Graduate Center Alumna Is the First Asian Woman on the Juilliard Piano Faculty

February 21, 2023

By Abe Loomis

Soyeon Kate Lee embraces her roles as a teacher, musician, and role model.

Soyeon Kate Lee is standing next to the grand piano
Soyeon Kate Lee (D.M.A. '18) (Photo credit: Lisa-Marie Mazzucco)

Earning a Doctor of Musical Arts at the Graduate Center has given Soyeon Kate Lee (D.M.A. ’18, Music) exactly what she hoped for: a deeper connection to her art and a new career as a professor. A celebrated pianist, she is the first woman of Asian descent to join the piano faculty at the Juilliard School.

“I thought of myself as a very intuitive musician, and I wanted to be able to explain why I’m making those choices and have it, in a way, justified by the score and by the stylistic content,” Lee said, describing her decision to pursue a doctorate. “And on a much more practical level, the state of academia is such that even if you’re a teacher who teaches applied piano, you just can’t really apply for jobs unless you have a doctorate.”

Learn More About the D.M.A. and Ph.D. Programs in Music

Lee, who is teaching this year at both Juilliard and the University of Cincinnati’s Conservatory of Music before starting exclusively at Juilliard in the fall, says her appointment to a faculty position at Juilliard (where she says formal tenure is not granted, but de facto tenure prevails) is both a dream come true and a win for representation.

“Currently, many of the piano students in conservatories and universities across the United States are of Asian descent, so it is even more meaningful to have someone on the faculty who represents their ethnic background with whom they can identify,” said Lee, who has bachelor’s and master’s degrees and an artist diploma from Juilliard. “I feel a huge responsibility to serve as a role model, particularly for the many Asian female students. And as women are still a minority in higher education faculty, it means a great deal to me to be able to embrace my role as a dedicated teacher and musician, and, equally importantly, as a mother of two young children.”
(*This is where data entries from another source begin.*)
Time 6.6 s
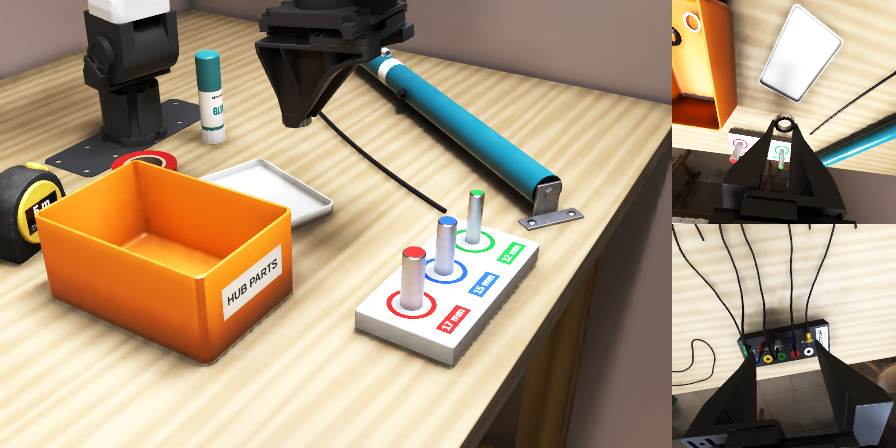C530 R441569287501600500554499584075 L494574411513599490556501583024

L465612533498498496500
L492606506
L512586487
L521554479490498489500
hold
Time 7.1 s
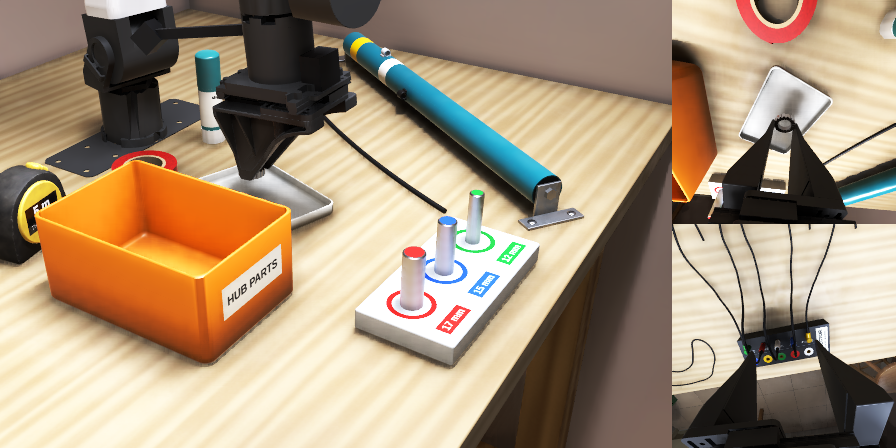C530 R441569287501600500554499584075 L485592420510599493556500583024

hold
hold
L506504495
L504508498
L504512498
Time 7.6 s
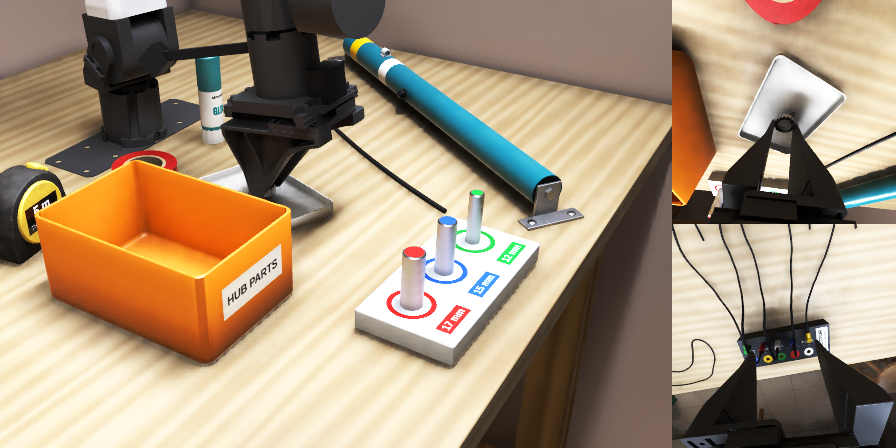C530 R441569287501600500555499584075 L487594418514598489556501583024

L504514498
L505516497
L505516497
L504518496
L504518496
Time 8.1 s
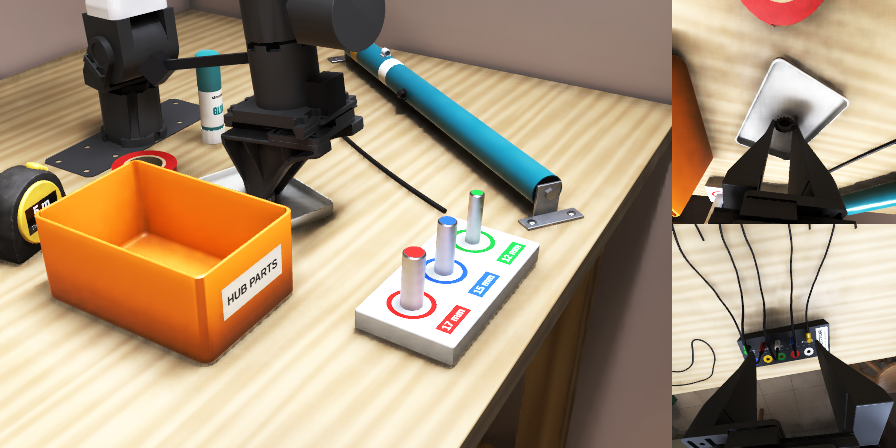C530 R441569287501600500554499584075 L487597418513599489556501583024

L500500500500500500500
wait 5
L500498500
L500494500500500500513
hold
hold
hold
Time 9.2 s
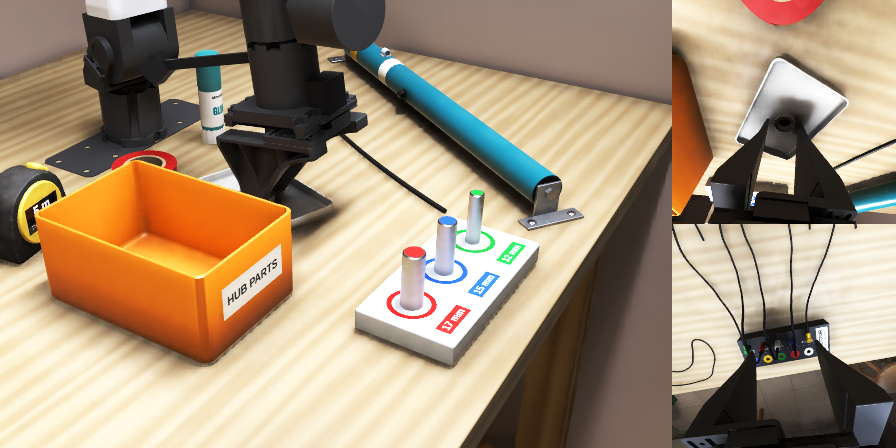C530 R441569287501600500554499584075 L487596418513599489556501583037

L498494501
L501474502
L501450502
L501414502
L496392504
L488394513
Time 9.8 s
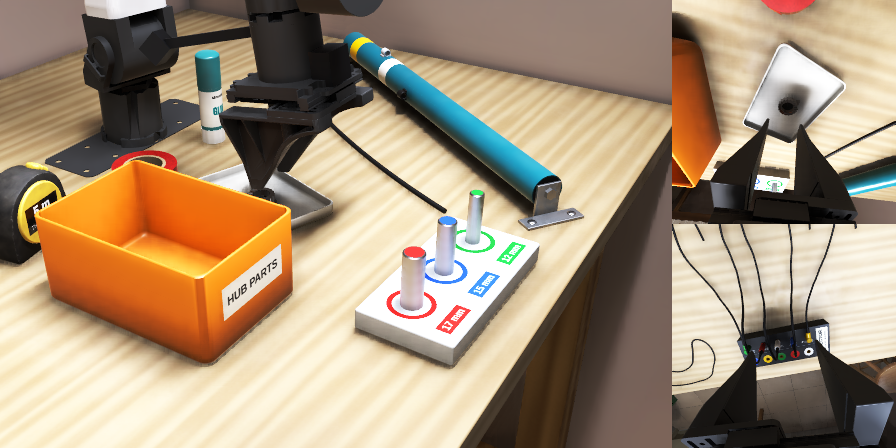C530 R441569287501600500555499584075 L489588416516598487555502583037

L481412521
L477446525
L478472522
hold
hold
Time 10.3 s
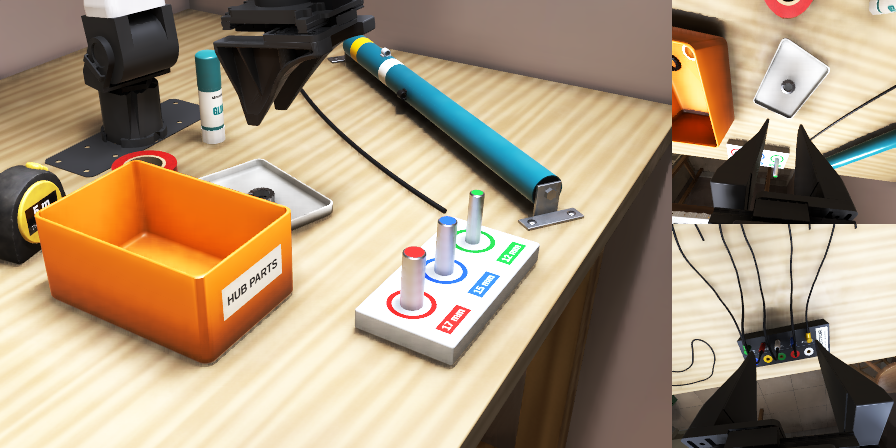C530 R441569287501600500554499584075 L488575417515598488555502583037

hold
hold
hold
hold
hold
Lee started learning piano as a child in her native Seoul, South Korea. When her father was offered a job at the University of West Virginia, Lee and  her family moved to Morgantown, West Virginia. There, Lee had an experience that affirmed her eventual avocation.
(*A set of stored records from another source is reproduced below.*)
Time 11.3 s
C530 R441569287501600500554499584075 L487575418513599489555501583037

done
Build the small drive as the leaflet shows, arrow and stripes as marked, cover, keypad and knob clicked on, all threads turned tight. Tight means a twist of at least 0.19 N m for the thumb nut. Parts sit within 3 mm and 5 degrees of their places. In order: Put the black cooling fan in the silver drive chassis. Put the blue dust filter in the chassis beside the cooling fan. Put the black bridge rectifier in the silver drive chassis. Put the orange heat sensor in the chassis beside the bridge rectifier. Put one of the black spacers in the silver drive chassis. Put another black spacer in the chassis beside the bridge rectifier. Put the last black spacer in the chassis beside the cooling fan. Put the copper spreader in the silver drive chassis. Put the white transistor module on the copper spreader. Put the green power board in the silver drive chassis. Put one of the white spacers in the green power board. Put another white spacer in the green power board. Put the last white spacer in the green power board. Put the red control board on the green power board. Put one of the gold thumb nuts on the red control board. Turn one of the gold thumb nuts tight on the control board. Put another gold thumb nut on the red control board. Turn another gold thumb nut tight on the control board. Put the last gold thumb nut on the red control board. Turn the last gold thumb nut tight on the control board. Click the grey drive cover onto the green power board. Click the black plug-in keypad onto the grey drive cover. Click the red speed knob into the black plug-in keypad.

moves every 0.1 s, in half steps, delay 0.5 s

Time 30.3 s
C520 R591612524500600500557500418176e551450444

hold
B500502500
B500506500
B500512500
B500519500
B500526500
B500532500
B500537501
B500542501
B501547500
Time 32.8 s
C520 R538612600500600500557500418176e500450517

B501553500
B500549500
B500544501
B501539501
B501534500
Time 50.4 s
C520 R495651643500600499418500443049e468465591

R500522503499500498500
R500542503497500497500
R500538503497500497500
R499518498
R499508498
“I was 9,” Lee said. “I was the only Asian kid, as far as I could tell, besides my sister, and I really had no friends for about two years. I didn’t speak English very well, and I was just trying to get used to this life of loneliness. I started meandering through these little practice rooms at the University of West Virginia and taking piano lessons from this wonderful teacher who was there, and she gave me Debussy’s Children’s Corner and there is a piece called ‘Serenade for the Doll.’ I was practicing, and I just felt myself crying. And I didn’t even know what about it touched me. But I think that’s when I discovered that I have, unbeknownst to me, this connection to music.”

Lee went on to win international piano competitions, to perform at Lincoln Center and Carnegie Hall, and to solo with the London Symphony Orchestra, the Cleveland Orchestra, and the San Diego Symphony. She has been praised in The New York Times as having “a huge, richly varied sound, a lively imagination and a firm sense of style,” and The Washington Post lauded her “stunning command of the keyboard.”
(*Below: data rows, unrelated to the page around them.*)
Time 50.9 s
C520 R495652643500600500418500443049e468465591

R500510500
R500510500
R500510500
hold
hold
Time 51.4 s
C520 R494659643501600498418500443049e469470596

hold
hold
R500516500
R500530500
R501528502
“I will always be grateful to the Graduate Center ... All the professors, the entire administration, I felt, were so helpful and supportive, making it easy and feasible for me to actually do this.”

At the Graduate Center, Lee found an academic home that allowed her to maintain her rigorous performance schedule even as she deepened her knowledge and burnished her academic credentials.

“I will always be grateful to the Graduate Center,” she said, “because I felt like even when I was a student in residence for those two years and I was trying to juggle a lot of concerts with my studies, all the professors, the entire administration, I felt, were so helpful and supportive, making it easy and feasible for me to actually do this.”

She studied primarily with Distinguished Professor Ursula Oppens (GC/Brooklyn, Music) and Richard Goode but learned from other faculty too. A course on Beethoven taught by Emeritus Distinguished Professor Richard Kramer (Music) shaped her relationship with the composer and made her think about music much more deeply, she said.

Jobs seminars offered at the Graduate Center helped prepare her for the successes that have followed. She also appreciated that the Graduate Center, with its midtown Manhattan location, attracted diverse students and kept her close to a vibrant arts scene.

“The Graduate Center is in the middle of the city, and you have access to almost every great cultural experience,” Lee said. For an artist in particular, but really for anyone, Lee believes, such resources offer both inspiration and the raw materials for reflection, connection, and creativity.

“Stare at a painting, go to a dance concert,” she said. “The dots will somehow connect. You never know when those things will present themselves in their full view.”